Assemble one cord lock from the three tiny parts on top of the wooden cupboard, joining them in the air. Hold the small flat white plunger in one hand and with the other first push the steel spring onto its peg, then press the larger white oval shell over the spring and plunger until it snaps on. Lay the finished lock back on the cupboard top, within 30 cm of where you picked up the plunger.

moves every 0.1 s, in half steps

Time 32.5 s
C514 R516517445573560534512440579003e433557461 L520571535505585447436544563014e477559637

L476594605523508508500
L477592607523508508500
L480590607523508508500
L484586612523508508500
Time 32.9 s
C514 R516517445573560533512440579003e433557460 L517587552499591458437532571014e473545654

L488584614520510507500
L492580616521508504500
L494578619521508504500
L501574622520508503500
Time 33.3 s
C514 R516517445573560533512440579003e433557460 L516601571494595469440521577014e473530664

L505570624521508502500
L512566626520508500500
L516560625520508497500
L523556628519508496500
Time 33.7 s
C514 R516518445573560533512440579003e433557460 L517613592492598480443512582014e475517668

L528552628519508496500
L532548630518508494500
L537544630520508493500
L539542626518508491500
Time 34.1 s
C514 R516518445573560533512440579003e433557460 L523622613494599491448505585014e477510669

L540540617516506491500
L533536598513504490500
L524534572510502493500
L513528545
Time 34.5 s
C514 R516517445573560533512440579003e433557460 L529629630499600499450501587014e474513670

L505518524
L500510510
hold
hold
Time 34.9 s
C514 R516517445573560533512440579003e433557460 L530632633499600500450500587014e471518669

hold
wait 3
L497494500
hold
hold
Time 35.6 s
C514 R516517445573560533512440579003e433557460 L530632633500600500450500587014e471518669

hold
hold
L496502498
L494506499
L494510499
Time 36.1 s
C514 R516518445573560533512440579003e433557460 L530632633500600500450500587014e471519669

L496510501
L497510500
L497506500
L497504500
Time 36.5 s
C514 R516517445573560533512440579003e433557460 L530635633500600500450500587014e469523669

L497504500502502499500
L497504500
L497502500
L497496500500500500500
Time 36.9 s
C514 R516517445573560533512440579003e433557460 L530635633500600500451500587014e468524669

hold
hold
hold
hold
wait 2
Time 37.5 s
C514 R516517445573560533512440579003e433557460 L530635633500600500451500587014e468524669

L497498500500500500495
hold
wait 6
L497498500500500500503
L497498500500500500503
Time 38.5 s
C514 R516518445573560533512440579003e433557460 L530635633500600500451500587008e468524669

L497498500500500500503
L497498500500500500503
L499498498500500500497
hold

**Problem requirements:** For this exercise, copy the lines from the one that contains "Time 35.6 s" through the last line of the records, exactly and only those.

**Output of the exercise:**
Time 35.6 s
C514 R516517445573560533512440579003e433557460 L530632633500600500450500587014e471518669

hold
hold
L496502498
L494506499
L494510499
Time 36.1 s
C514 R516518445573560533512440579003e433557460 L530632633500600500450500587014e471519669

L496510501
L497510500
L497506500
L497504500
Time 36.5 s
C514 R516517445573560533512440579003e433557460 L530635633500600500450500587014e469523669

L497504500502502499500
L497504500
L497502500
L497496500500500500500
Time 36.9 s
C514 R516517445573560533512440579003e433557460 L530635633500600500451500587014e468524669

hold
hold
hold
hold
wait 2
Time 37.5 s
C514 R516517445573560533512440579003e433557460 L530635633500600500451500587014e468524669

L497498500500500500495
hold
wait 6
L497498500500500500503
L497498500500500500503
Time 38.5 s
C514 R516518445573560533512440579003e433557460 L530635633500600500451500587008e468524669

L497498500500500500503
L497498500500500500503
L499498498500500500497
hold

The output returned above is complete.